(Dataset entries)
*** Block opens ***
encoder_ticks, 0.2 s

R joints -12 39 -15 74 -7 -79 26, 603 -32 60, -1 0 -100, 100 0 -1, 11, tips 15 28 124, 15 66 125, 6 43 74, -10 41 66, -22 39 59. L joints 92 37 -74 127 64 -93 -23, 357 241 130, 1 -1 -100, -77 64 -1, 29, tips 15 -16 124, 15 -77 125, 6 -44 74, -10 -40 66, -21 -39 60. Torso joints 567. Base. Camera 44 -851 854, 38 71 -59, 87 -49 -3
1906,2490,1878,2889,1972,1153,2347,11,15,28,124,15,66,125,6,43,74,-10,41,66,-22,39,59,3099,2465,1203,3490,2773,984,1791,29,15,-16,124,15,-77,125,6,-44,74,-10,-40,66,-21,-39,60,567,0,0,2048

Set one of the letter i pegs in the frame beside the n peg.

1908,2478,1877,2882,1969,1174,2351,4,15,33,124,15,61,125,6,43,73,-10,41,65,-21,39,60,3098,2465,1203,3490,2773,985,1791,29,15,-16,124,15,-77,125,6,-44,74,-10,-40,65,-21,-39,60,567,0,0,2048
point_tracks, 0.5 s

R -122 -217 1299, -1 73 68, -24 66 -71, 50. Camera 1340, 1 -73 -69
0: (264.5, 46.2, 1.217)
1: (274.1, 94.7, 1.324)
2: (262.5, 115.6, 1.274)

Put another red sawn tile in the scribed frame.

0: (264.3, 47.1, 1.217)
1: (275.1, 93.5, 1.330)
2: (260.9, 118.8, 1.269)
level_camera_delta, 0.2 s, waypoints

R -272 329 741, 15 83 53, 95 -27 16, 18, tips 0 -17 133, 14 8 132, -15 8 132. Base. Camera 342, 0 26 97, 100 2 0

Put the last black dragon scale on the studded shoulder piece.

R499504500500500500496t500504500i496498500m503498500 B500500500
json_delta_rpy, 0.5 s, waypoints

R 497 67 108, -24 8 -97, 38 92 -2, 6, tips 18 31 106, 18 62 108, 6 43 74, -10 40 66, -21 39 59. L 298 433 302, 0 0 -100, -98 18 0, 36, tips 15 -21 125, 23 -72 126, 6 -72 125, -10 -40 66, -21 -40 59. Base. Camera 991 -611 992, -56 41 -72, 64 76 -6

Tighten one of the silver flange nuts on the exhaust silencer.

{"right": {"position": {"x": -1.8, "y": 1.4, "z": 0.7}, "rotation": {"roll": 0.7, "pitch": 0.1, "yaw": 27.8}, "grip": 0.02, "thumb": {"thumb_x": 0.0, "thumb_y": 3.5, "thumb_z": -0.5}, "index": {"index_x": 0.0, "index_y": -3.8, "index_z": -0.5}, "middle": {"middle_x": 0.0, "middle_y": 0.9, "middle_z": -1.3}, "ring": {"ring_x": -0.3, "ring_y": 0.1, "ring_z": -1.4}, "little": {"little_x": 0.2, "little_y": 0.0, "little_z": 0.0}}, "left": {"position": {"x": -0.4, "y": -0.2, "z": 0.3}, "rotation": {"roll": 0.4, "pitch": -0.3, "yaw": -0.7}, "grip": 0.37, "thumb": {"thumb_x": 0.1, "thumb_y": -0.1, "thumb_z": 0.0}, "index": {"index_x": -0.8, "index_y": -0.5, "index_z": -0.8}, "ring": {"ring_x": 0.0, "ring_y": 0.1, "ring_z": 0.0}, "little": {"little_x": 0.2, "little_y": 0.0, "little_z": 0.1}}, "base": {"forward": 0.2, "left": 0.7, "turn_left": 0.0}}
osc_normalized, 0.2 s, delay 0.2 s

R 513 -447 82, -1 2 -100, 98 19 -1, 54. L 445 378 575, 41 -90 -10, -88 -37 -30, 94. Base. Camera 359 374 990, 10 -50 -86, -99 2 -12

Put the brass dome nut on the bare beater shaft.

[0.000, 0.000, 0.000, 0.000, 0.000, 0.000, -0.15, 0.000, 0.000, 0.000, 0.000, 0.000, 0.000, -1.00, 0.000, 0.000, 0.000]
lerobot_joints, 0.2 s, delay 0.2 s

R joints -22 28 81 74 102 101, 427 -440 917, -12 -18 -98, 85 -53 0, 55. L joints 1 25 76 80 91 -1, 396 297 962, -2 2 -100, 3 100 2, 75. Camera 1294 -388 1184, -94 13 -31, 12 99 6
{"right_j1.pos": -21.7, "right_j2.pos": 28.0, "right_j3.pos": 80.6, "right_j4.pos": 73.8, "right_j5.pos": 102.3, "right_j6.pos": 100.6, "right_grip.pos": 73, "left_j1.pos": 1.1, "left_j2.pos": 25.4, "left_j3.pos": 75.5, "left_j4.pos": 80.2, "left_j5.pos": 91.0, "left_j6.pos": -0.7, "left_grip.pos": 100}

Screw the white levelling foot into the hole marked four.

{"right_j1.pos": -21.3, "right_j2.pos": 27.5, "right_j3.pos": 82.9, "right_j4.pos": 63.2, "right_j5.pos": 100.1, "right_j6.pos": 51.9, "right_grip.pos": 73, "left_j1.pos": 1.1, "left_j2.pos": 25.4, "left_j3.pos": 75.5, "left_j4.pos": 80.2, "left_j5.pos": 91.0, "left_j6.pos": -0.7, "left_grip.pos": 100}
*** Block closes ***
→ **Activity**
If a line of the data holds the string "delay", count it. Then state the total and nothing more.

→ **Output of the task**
2